KYC: a revolution towards positive change
This year is set to be an exciting one for the evolution of know your customer (KYC) practices.
With the newly developed innovative technologies, manual KYC processes can finally evolve to lowering operational costs, reducing the burden of scaling resources to deal with large remediation programmes whilst still maintaining sufficient regulatory compliance and oversight, using data driven solution technology which reinvents the way data is collected and used.
Compiling a KYC record manually from endless searching on the internet to obtain the correct information from corporate registries, regulators, stock exchanges and company websites can take hours to complete. With the use of technology, this process can now be reduced to minutes, based on an artificial intelligence (AI)-driven application that integrates directly to external and internal sources and harnesses the data at near real-time, flags entity conflict data from different sources and is fully configurable to accommodate different policies and rule sets.
Increased adoption of perpetual KYC
2021 will be the year of perpetual KYC with financial institutions moving away from traditional manually driven periodic refresh cycles of collecting data to continuous KYC, where customer records are reviewed based upon key triggers which detect when information has changed – rather than waiting on a periodic re-checking of information held on file which delays the collection of crucial data.
This is achieved through the detection and analytics engine that can monitor changes such as director and beneficially owner changes, applying rules from configured sources, policies, risk modelling and validation to determine the materiality of a change and alerts the analyst via their workflow system.

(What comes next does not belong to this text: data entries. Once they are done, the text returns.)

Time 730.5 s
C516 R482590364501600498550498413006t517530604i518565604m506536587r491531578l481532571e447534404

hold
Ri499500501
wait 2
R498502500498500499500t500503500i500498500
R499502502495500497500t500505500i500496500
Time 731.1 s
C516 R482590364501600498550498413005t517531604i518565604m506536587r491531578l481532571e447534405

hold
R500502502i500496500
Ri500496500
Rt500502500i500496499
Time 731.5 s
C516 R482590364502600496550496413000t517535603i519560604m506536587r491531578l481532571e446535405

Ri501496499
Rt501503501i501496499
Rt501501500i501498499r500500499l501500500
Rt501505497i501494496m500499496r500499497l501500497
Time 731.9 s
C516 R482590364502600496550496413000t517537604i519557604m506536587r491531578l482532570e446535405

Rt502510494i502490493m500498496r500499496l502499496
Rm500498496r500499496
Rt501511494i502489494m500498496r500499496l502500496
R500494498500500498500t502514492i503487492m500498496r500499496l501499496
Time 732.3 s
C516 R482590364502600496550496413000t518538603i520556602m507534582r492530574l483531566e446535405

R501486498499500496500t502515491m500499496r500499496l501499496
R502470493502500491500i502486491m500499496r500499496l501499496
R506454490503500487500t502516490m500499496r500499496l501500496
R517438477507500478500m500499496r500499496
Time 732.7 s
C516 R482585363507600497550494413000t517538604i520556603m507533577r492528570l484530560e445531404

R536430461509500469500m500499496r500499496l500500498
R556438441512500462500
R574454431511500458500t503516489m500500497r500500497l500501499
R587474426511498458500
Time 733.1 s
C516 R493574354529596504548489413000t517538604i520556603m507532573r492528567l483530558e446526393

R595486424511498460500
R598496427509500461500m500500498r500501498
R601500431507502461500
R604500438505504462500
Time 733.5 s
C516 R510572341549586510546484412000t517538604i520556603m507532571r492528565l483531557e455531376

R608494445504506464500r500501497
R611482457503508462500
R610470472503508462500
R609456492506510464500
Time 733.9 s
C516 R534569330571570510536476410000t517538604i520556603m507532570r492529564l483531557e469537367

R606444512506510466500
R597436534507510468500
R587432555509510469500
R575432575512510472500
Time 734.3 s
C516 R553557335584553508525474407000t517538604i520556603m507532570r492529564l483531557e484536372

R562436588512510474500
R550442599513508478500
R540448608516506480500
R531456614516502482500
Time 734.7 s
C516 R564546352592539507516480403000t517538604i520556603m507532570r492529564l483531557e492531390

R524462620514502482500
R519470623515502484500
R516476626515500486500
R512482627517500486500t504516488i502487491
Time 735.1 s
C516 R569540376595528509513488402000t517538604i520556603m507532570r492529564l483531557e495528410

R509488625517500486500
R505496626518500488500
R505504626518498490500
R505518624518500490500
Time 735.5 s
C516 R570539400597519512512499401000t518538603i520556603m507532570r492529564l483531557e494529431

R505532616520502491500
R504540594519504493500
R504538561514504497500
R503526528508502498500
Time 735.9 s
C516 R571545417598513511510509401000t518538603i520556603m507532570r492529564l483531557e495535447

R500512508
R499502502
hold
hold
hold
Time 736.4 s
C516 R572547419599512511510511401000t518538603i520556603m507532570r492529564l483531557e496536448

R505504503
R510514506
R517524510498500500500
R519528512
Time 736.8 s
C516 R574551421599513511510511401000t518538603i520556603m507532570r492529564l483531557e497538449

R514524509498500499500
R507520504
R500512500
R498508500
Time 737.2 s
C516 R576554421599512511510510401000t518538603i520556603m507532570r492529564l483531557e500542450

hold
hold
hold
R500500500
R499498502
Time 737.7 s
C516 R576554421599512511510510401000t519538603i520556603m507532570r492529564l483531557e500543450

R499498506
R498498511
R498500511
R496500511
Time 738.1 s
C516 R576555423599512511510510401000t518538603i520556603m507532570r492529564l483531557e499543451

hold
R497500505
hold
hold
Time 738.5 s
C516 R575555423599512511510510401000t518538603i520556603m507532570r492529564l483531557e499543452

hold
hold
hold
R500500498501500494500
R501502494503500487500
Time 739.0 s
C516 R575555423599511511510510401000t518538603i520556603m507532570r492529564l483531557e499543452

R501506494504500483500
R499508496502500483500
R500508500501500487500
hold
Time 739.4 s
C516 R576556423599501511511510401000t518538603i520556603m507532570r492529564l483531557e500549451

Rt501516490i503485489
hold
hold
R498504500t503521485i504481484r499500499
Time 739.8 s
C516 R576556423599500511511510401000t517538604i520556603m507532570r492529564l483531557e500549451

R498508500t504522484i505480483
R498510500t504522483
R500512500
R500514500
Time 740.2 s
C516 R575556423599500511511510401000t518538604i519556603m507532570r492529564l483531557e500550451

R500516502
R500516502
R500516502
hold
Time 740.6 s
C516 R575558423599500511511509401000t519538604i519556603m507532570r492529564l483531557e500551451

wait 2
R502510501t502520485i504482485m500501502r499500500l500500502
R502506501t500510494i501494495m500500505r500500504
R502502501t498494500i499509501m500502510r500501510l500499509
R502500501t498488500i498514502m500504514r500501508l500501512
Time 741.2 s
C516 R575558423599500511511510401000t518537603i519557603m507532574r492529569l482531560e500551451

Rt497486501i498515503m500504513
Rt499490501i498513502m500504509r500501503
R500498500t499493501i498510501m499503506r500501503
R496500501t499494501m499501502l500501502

Moving to perpetual KYC reduces the risk of inaccurate data being associated with an entity, which under current processes can be one-to-five years before a change is detected.
Perpetual KYC has been the target and the vision for many financial institutions who have large operational teams manually retrieving data for tens of thousands of entities every year. The demand for automated data is consistent across the globe with financial institutions across US, Asia and Europe looking to streamline data collection processes for their KYC and related teams.
Fresh job roles for the fintech industry
With data available at near-real time, it will be exciting to see how current KYC roles will develop, as well as the new career opportunities that will arise from the innovation of new technologies. Today’s data processing roles will evolve to enhance quality assurance, specialist roles in supervised machine learning, business user developer and client experience roles.
And hopefully these roles will be just as accessible to women as they are to men. It is well documented that there is gender balance to tackle across fintech’s where women represent just 14% of fintech boards and in 2017 women represented just 29% of the fintech workforce (Oliver Wyman Report Women in Financial Services 2020). While I am proud that within my business unit, we have a great female representation with 59% of the team being female, there is still work to do at the more senior level.
Having worked as a customer lifecycle management (CLM) and KYC practitioner for more than 20 years, my experience of diversity and career progression has vastly changed from when I started out. Looking back, I realise I had to work twice as hard to break through some of the glass barriers, perceptions and biases that existed from being a woman in financial services – especially as a woman without a degree. For a long time, I was the only person in my department without a degree qualification and it was made aware that certain roles would not be available to me. Taking time off to have my three children also brought about some common misconceptions that I had to deal with, for example that I wouldn’t be able to work as hard and I wouldn’t be able or want to travel for work.
However, this gave me the motivation to work even harder and helped me to find my voice to address the misconceptions. Today, those perceptions are not as obvious but there is still a way to go to address some of the unconscious gender bias that still exists which have become more apparent with the increased focus on diversity and inclusion in the workplace.
Revolutionising outdated practices
The increased adoption of perpetual KYC technologies will foster positive change to industry by two-fold: it will allow financial institutions to revolutionise their outdated practices and create enhanced user and client experiences, while also creating exciting new job roles.
The opportunities and breadth of roles that are now being created across the fintech space are developing at speed and there is a requirement to have a balance of creating great technology, harnessing and understanding the use cases and importantly how new technology can be created with the user and client experience in mind. There will be some fantastic opportunities for women to take up these roles and embrace and work together towards a more diverse work culture. This will become the normal to a point where we do not have to refer to numbers and quotas.